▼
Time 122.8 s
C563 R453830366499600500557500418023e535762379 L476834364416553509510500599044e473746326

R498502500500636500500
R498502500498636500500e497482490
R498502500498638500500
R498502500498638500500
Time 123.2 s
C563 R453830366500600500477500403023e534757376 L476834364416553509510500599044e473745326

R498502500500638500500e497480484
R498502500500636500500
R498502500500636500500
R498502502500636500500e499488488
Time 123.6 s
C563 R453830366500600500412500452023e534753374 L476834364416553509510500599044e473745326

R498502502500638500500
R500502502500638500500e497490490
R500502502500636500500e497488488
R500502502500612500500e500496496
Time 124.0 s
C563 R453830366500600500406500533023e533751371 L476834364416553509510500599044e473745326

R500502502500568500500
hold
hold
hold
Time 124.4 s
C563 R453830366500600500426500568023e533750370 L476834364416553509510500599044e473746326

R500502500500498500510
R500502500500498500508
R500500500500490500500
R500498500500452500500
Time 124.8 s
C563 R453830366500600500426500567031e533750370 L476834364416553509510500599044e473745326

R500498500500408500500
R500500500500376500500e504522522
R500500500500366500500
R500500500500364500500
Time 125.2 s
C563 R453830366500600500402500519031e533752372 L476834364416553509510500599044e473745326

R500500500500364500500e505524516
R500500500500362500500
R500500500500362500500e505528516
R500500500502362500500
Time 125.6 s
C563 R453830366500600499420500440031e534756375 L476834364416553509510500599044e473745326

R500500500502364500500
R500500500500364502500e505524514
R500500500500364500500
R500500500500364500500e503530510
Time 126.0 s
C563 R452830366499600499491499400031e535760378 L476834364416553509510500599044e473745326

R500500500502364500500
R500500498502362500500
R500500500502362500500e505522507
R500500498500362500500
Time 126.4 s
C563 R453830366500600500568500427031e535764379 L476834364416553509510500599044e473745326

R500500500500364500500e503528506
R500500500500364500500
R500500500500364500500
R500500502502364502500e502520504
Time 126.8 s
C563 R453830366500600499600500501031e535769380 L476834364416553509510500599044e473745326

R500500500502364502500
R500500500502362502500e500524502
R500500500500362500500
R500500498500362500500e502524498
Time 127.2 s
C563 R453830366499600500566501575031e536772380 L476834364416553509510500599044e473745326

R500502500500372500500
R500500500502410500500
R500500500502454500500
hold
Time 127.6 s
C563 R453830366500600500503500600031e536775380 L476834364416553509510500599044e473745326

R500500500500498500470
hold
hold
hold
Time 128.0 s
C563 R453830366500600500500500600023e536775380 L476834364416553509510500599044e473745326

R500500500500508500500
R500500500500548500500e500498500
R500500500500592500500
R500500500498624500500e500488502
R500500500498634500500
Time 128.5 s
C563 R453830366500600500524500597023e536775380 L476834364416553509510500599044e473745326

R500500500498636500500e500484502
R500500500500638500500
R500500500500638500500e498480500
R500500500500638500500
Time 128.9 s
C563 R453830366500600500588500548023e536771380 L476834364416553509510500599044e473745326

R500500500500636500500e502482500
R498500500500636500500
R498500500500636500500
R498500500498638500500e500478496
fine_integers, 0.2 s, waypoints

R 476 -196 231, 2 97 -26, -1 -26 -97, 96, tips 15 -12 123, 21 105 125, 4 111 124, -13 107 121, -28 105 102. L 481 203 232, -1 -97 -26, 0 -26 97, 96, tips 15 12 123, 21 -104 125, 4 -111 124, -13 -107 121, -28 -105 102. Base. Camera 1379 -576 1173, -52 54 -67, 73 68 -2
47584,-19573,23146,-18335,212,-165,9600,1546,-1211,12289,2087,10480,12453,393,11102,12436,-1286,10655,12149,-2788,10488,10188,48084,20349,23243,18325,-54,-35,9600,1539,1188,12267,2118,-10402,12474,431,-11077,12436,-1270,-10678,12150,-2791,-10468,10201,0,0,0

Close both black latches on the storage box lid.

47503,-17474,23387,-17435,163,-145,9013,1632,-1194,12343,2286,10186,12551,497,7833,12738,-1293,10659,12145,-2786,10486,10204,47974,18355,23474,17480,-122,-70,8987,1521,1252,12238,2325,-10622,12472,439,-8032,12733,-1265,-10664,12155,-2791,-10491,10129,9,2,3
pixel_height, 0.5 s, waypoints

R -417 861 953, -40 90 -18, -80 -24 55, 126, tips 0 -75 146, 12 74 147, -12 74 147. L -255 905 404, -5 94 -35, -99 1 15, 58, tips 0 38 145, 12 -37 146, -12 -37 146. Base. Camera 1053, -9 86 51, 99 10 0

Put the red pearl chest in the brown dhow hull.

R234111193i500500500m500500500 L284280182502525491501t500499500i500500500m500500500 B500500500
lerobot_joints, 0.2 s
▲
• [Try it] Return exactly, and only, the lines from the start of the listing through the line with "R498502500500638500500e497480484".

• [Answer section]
Time 122.8 s
C563 R453830366499600500557500418023e535762379 L476834364416553509510500599044e473746326

R498502500500636500500
R498502500498636500500e497482490
R498502500498638500500
R498502500498638500500
Time 123.2 s
C563 R453830366500600500477500403023e534757376 L476834364416553509510500599044e473745326

R498502500500638500500e497480484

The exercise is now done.